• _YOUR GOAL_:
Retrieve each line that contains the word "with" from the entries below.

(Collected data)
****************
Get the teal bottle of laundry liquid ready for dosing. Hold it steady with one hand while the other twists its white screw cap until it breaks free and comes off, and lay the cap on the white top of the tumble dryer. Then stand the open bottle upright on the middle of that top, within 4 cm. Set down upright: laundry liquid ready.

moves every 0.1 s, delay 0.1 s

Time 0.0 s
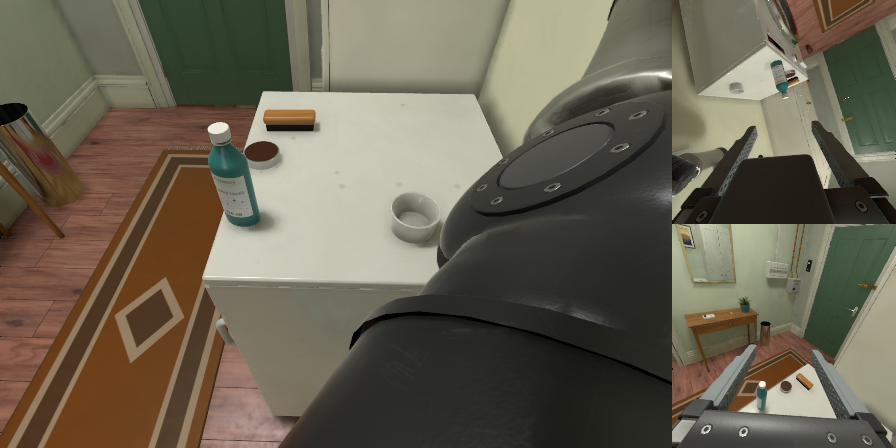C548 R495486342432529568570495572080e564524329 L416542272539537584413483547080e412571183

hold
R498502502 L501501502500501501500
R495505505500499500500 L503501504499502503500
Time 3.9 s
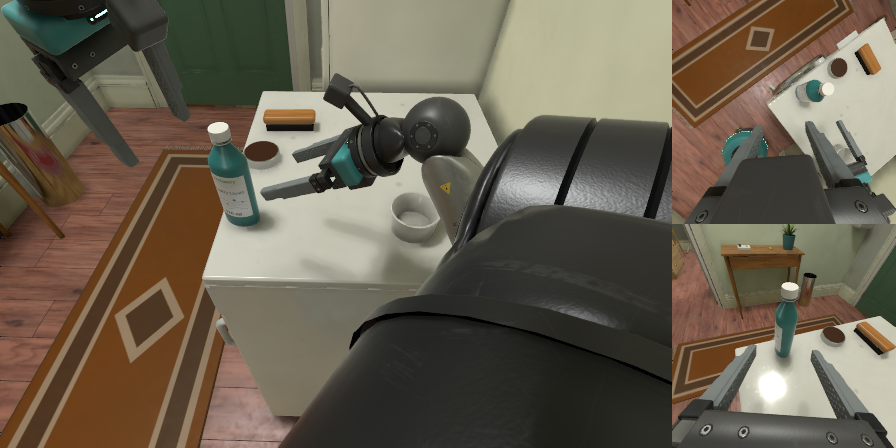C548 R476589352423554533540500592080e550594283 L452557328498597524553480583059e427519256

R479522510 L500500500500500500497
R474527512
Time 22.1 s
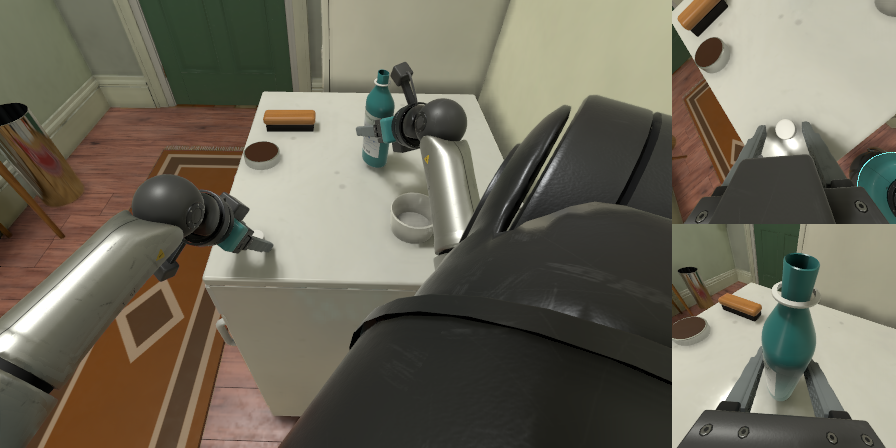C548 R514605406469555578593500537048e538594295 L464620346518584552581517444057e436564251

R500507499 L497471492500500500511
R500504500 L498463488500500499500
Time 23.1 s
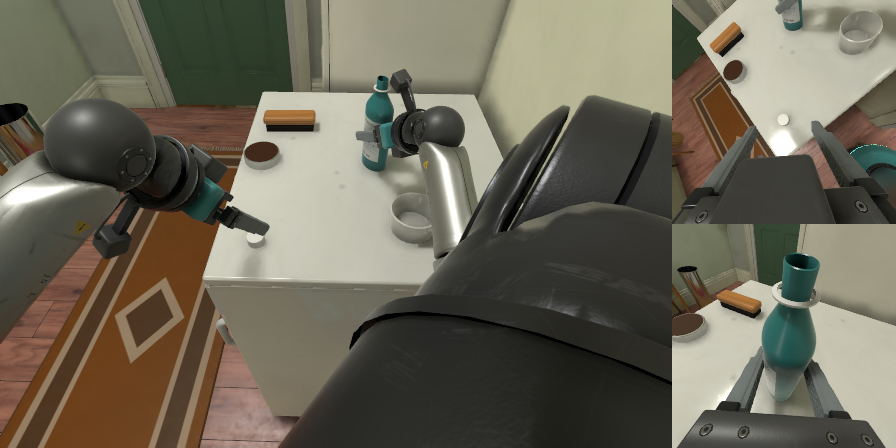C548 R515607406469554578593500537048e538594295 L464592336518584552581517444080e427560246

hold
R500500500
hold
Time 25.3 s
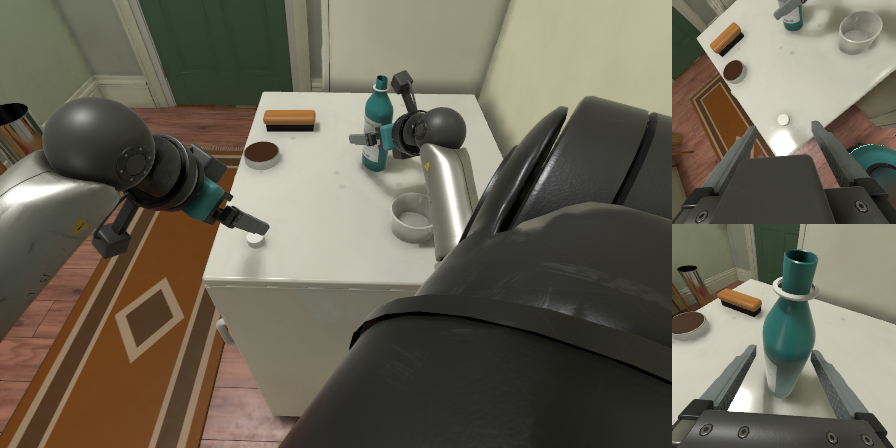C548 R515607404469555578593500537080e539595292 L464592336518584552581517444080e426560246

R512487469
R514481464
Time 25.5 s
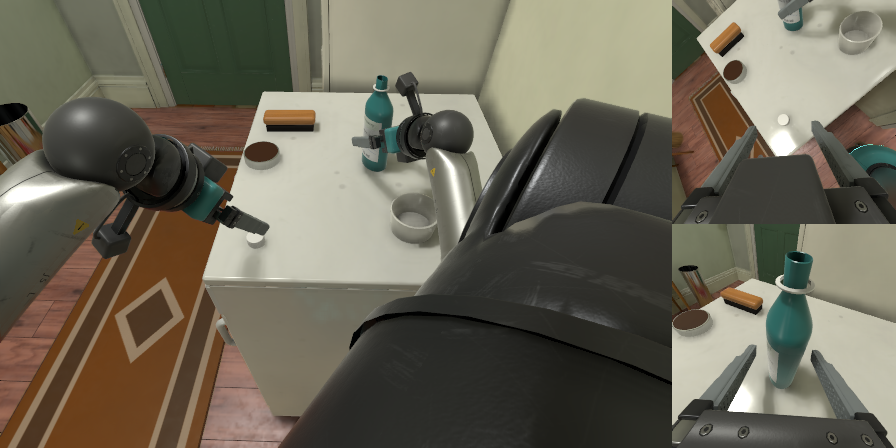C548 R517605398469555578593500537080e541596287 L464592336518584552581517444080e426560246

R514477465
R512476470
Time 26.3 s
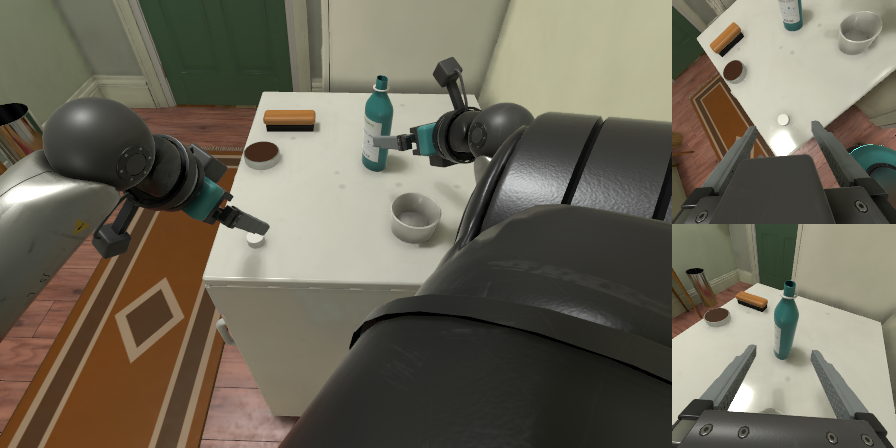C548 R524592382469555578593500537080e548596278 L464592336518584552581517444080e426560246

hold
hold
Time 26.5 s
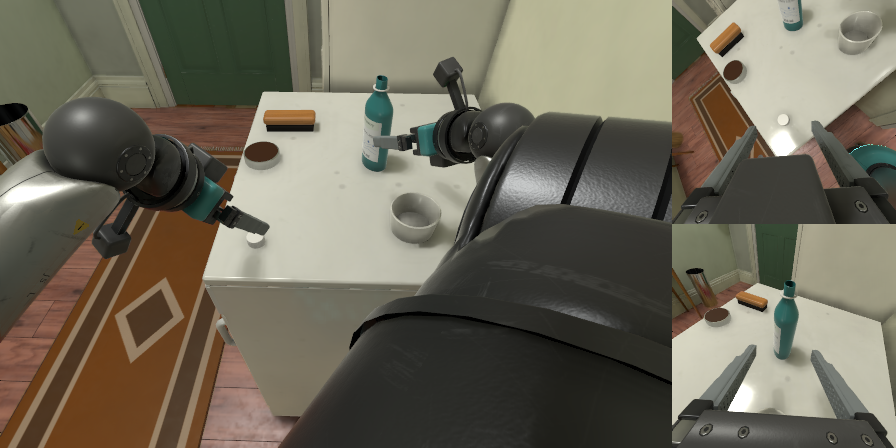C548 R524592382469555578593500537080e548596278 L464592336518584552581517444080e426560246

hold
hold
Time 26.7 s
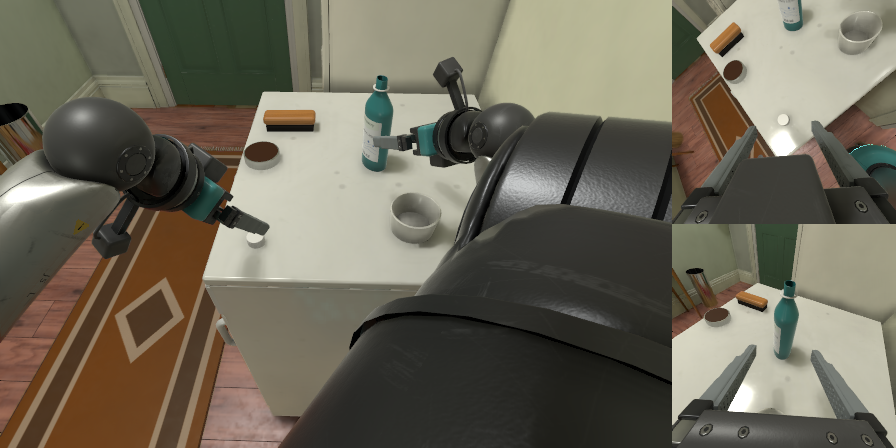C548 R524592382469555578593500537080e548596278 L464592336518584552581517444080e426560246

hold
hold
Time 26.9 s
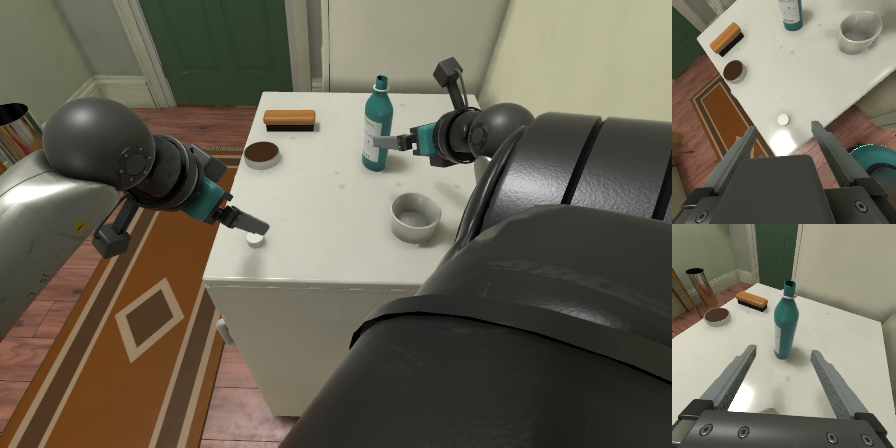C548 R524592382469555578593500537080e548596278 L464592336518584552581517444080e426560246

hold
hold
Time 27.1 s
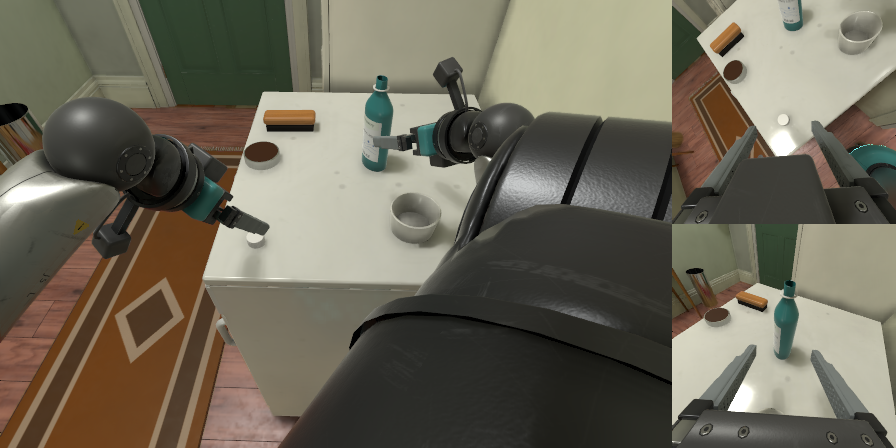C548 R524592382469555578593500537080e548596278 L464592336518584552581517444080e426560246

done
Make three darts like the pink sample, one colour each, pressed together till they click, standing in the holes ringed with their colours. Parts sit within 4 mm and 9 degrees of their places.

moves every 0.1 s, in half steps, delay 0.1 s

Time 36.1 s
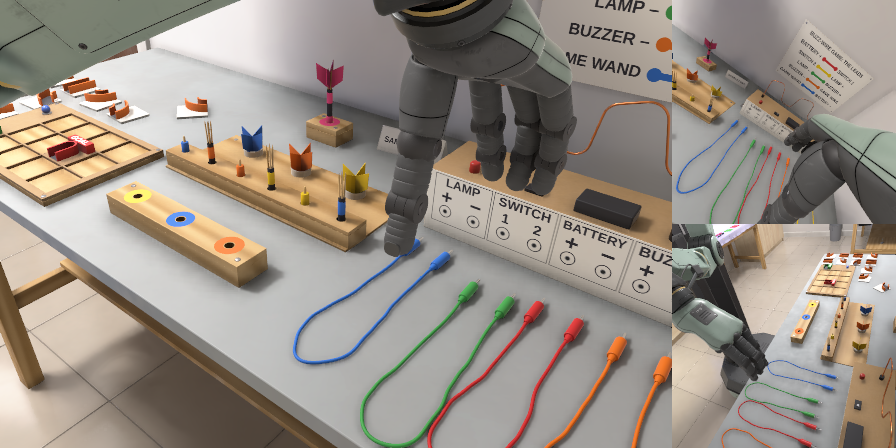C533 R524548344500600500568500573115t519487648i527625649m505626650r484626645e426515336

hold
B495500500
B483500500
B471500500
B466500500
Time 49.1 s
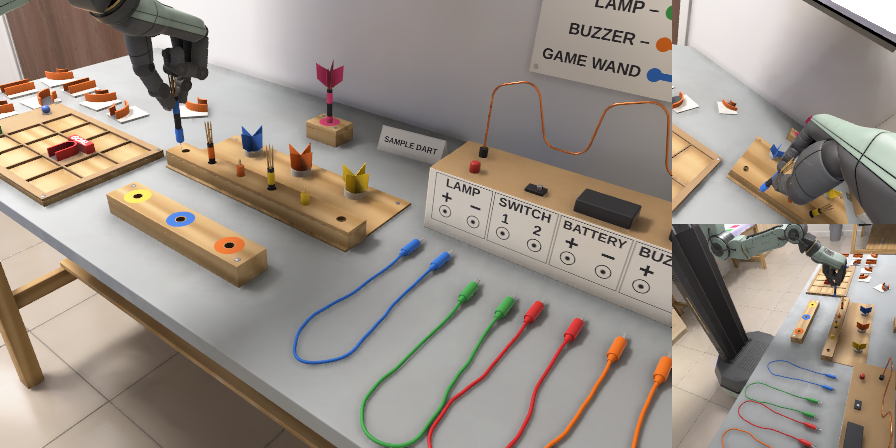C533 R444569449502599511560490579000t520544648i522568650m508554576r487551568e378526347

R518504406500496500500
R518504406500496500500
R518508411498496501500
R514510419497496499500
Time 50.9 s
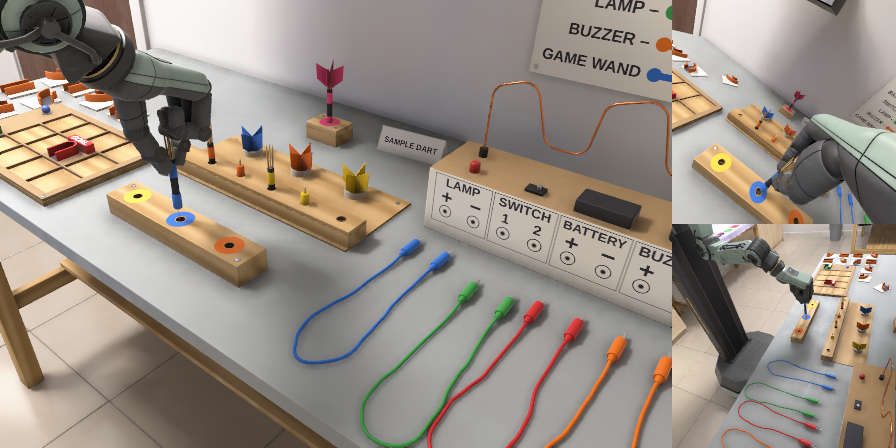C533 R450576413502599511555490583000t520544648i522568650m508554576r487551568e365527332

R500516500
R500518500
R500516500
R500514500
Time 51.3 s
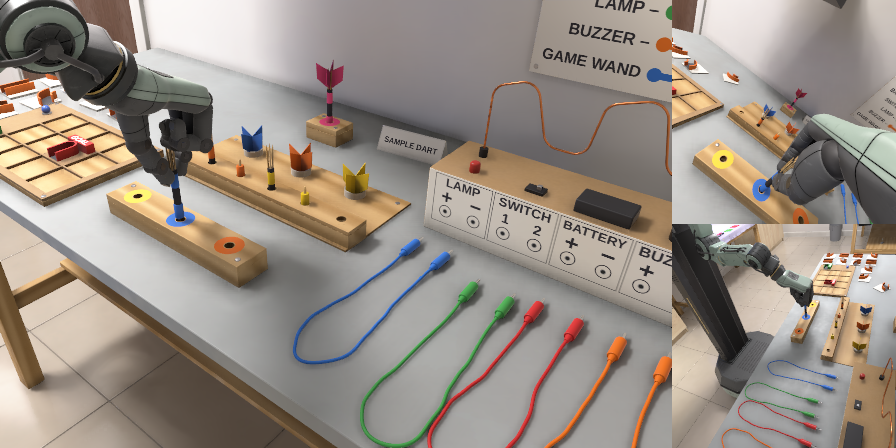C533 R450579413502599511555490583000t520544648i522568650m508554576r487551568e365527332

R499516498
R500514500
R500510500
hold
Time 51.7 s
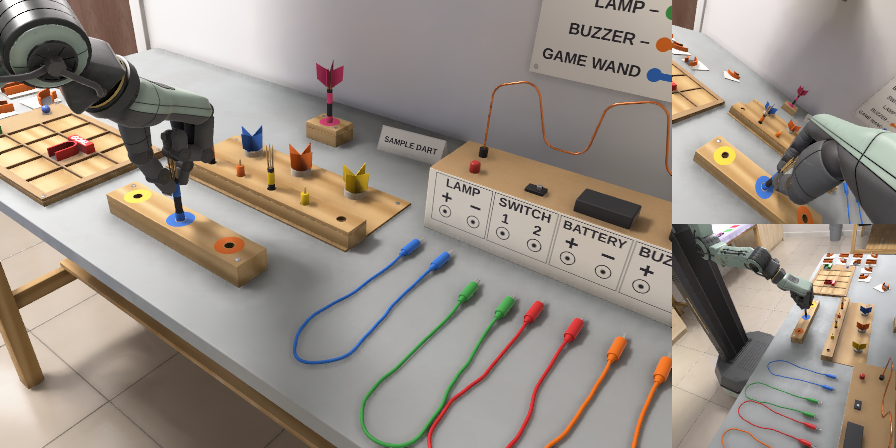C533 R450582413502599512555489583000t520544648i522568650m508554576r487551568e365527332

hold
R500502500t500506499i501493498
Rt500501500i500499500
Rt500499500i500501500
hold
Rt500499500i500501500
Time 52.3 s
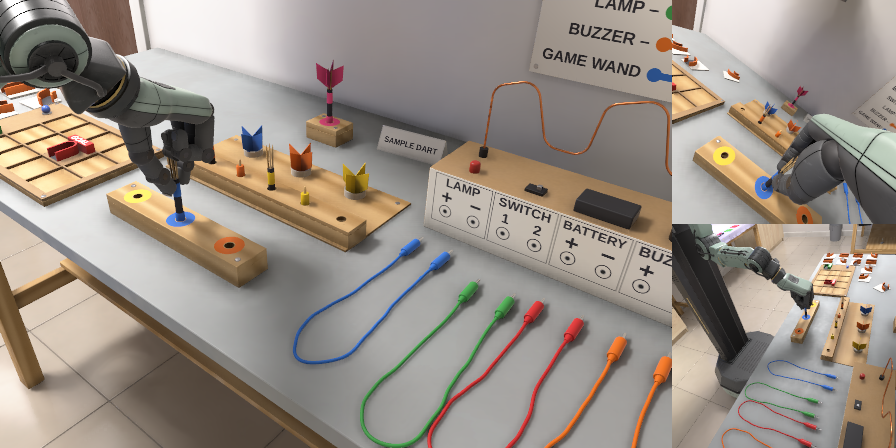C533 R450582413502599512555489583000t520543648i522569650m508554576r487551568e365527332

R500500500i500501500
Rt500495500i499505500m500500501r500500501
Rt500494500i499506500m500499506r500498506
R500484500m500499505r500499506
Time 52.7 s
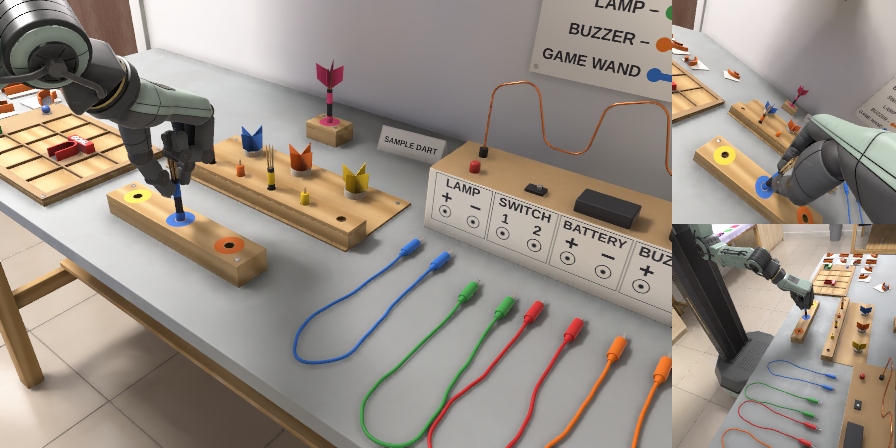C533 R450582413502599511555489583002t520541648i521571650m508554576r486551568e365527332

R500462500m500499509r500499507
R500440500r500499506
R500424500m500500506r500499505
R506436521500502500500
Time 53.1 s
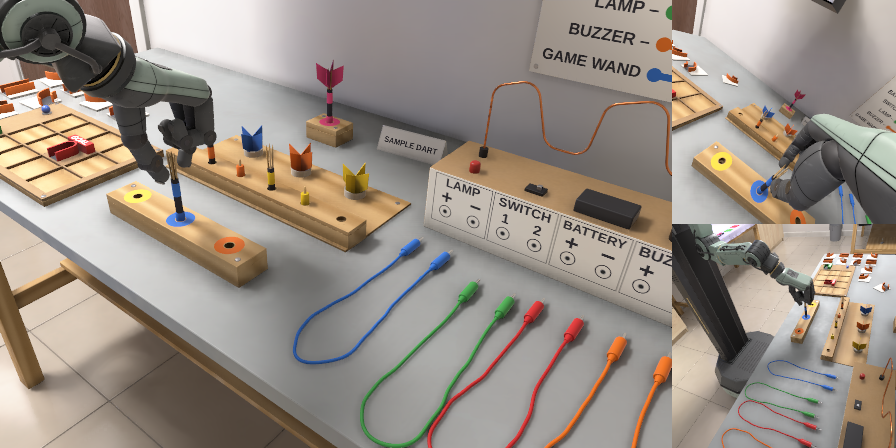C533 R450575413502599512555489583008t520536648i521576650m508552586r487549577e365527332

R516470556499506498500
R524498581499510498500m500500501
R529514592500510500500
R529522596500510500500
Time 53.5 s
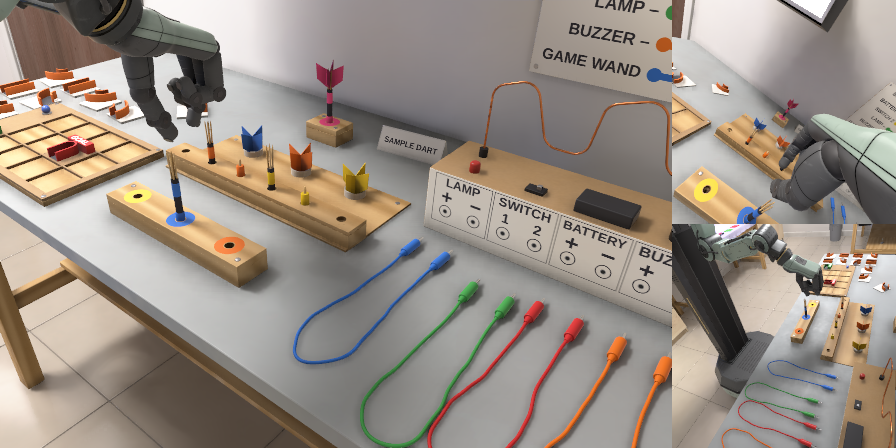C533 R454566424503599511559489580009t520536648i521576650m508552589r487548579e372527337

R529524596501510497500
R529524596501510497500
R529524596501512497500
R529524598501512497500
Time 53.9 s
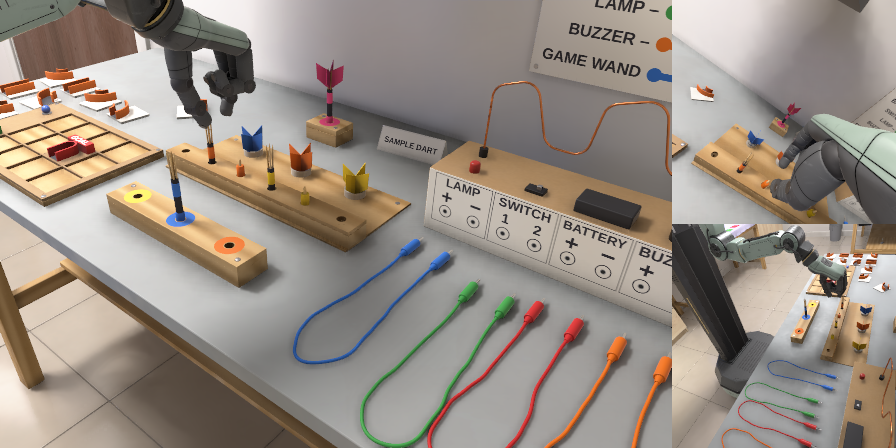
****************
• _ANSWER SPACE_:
Get the teal bottle of laundry liquid ready for dosing. Hold it steady with one hand while the other twists its white screw cap until it breaks free and comes off, and lay the cap on the white top of the tumble dryer. Then stand the open bottle upright on the middle of that top, within 4 cm. Set down upright: laundry liquid ready.
Make three darts like the pink sample, one colour each, pressed together till they click, standing in the holes ringed with their colours. Parts sit within 4 mm and 9 degrees of their places.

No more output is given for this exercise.